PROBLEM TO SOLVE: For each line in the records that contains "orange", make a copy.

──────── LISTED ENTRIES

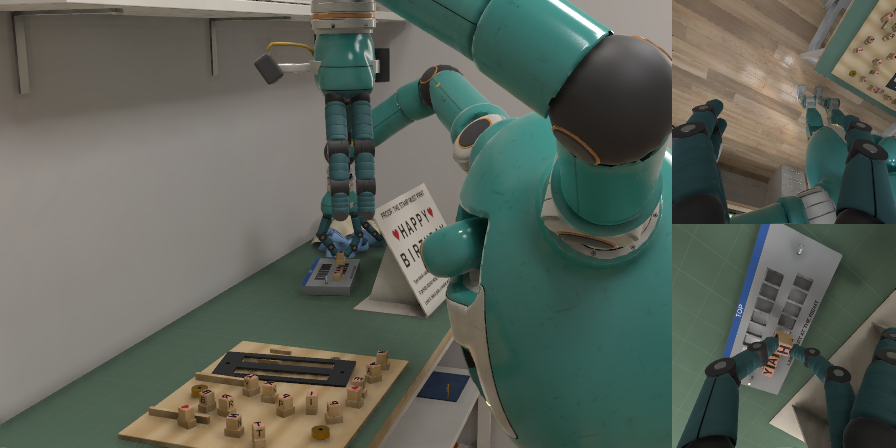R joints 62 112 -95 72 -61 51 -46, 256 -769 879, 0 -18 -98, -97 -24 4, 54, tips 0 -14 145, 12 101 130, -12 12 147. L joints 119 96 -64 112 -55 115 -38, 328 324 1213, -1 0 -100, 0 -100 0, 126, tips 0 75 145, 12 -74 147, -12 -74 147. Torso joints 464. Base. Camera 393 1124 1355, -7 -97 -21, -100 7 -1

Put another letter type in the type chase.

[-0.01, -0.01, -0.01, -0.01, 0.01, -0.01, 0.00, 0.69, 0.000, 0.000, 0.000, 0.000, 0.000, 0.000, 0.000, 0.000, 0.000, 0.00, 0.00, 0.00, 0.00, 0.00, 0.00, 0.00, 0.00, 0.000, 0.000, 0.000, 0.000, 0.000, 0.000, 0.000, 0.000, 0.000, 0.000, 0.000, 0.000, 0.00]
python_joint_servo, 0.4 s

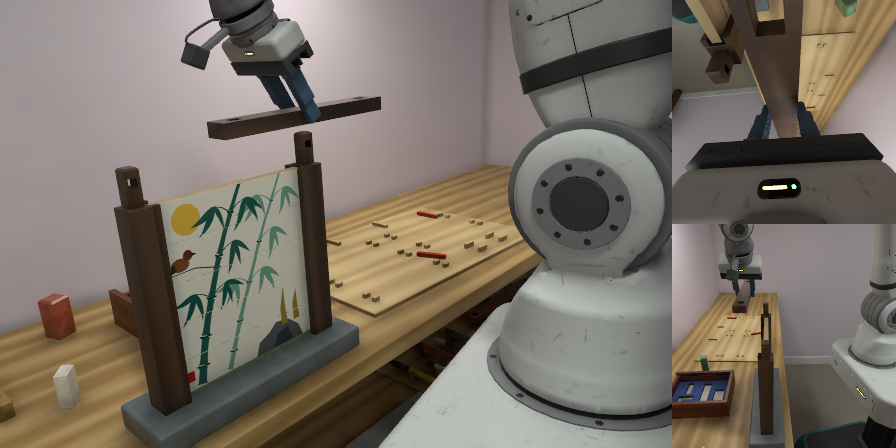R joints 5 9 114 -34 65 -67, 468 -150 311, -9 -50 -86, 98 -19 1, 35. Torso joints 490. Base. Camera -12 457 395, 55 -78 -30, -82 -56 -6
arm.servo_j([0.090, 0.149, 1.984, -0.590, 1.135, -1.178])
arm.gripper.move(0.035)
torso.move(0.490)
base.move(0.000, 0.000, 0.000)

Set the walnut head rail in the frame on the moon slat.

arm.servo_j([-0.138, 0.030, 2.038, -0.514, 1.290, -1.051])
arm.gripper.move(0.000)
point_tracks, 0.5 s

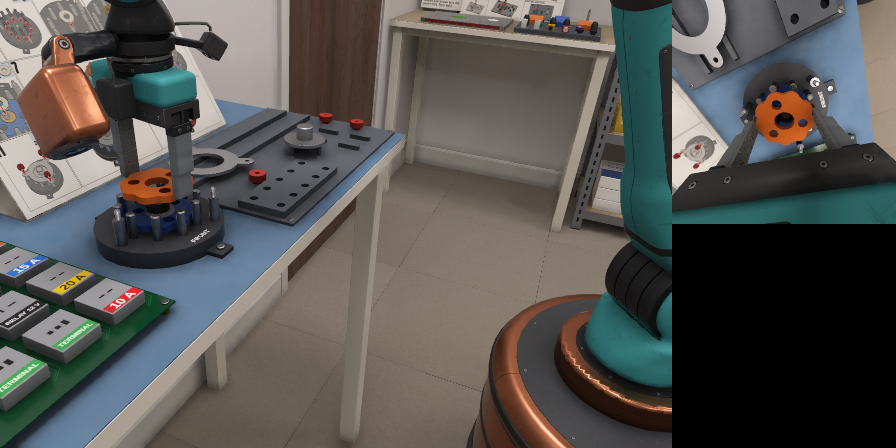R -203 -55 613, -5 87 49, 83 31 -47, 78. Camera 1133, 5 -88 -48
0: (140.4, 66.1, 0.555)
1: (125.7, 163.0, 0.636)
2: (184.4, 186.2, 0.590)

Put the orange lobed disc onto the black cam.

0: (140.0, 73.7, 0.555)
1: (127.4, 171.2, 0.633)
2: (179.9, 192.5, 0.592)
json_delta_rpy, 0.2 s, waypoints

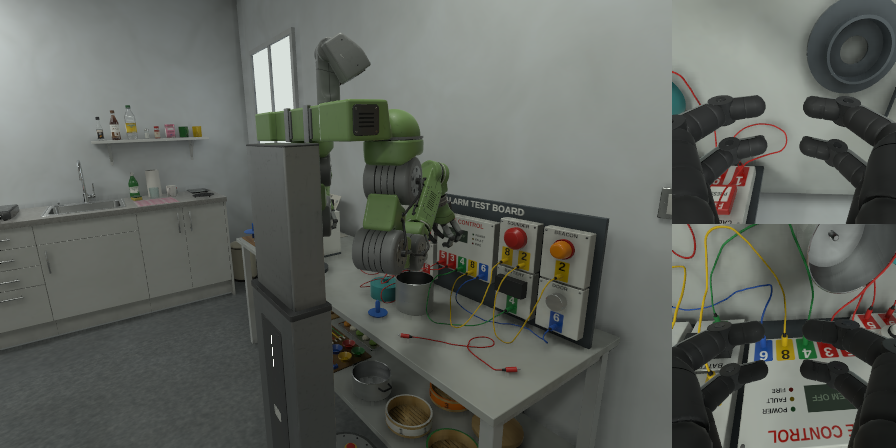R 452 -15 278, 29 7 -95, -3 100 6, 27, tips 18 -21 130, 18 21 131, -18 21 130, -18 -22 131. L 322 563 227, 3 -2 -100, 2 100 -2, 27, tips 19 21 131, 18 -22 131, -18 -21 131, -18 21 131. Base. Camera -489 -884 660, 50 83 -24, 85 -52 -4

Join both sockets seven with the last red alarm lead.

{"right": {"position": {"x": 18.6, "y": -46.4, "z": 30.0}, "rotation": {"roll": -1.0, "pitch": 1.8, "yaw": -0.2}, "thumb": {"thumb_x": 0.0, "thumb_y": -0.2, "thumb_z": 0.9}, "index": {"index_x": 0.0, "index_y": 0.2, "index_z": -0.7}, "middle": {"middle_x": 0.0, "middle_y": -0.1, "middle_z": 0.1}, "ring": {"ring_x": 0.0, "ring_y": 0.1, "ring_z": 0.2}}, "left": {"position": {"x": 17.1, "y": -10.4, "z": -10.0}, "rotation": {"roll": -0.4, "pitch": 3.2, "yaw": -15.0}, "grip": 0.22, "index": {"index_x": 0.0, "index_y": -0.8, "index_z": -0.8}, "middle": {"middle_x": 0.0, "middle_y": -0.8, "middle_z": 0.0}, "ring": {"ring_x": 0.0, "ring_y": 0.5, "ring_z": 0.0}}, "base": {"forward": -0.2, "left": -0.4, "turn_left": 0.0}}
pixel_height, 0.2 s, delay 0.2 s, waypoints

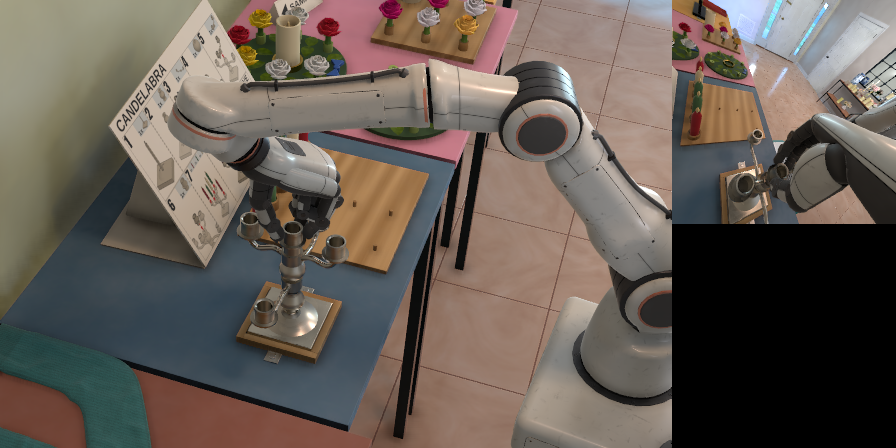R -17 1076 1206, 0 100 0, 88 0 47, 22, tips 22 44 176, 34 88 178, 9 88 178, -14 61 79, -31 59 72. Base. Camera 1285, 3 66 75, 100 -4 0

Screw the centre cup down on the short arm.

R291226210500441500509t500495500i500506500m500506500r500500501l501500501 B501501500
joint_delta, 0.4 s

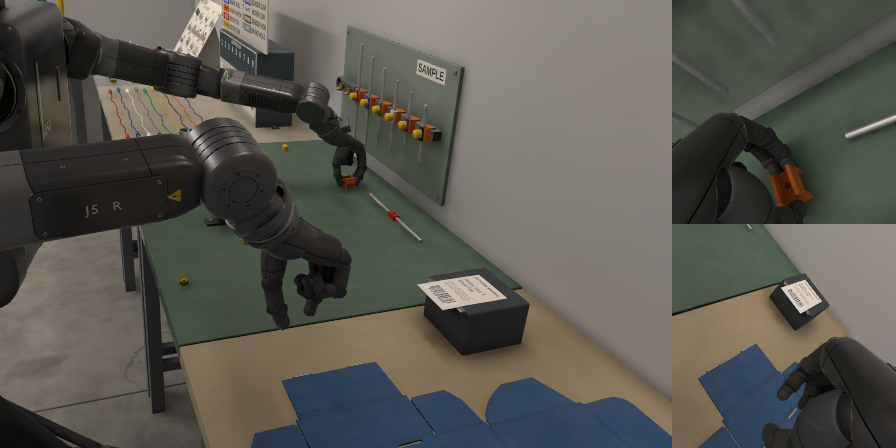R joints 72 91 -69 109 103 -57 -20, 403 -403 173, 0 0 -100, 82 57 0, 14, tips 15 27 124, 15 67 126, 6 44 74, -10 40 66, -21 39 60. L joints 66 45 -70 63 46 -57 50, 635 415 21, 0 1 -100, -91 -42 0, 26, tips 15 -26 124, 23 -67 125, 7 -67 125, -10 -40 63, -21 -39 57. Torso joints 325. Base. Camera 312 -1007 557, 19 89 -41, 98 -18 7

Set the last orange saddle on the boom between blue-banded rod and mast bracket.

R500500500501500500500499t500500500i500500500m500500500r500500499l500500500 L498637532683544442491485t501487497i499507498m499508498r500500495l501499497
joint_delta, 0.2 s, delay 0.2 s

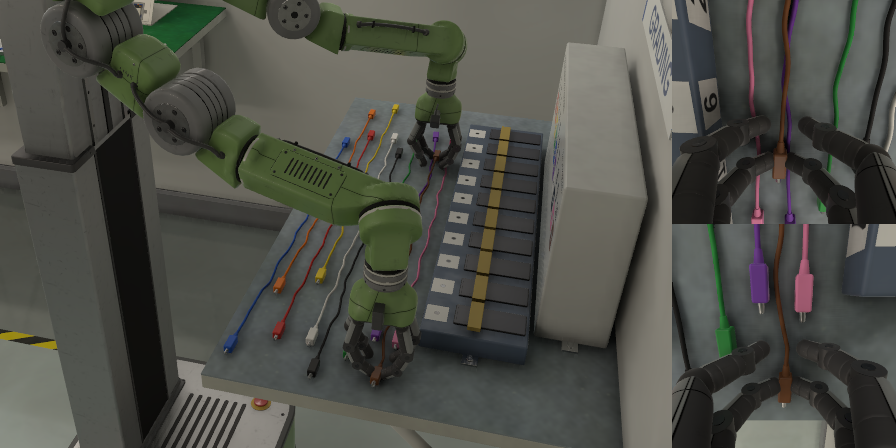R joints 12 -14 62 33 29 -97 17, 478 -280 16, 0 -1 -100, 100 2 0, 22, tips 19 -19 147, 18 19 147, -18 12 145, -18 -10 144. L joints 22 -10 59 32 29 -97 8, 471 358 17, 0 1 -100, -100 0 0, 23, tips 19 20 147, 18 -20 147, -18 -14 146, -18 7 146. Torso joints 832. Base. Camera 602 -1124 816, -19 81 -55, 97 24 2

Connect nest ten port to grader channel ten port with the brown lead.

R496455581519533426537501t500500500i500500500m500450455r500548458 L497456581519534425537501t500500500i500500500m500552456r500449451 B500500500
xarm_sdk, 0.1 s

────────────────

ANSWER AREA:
Put the orange lobed disc onto the black cam.
Set the last orange saddle on the boom between blue-banded rod and mast bracket.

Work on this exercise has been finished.